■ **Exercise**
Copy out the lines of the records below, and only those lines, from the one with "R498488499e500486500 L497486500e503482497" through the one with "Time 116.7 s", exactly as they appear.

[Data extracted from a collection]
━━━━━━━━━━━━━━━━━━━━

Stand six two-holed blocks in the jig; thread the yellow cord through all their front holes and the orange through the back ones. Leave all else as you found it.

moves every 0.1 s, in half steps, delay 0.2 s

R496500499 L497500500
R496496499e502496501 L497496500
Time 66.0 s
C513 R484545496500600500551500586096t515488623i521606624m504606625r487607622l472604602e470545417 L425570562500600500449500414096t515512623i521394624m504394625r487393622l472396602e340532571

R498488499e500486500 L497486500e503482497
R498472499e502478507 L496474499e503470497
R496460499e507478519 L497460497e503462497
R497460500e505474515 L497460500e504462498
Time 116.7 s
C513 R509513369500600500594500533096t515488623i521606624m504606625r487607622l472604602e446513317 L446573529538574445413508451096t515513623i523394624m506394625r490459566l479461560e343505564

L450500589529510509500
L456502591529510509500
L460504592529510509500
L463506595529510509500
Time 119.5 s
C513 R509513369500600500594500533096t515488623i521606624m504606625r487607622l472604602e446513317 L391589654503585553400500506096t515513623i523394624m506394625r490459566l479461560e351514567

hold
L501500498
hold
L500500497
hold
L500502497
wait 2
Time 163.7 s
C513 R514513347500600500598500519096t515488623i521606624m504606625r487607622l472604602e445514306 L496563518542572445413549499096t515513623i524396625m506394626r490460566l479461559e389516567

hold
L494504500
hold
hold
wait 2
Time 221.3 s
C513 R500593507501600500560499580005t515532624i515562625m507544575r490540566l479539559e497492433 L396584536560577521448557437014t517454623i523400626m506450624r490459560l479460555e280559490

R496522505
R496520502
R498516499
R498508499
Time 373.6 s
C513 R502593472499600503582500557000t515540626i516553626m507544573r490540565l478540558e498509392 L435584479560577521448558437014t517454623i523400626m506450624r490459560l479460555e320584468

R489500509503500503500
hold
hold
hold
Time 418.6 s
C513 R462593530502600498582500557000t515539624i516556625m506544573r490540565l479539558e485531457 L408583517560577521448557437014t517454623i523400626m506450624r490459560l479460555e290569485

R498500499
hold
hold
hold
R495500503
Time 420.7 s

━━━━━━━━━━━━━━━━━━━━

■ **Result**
R498488499e500486500 L497486500e503482497
R498472499e502478507 L496474499e503470497
R496460499e507478519 L497460497e503462497
R497460500e505474515 L497460500e504462498
Time 116.7 s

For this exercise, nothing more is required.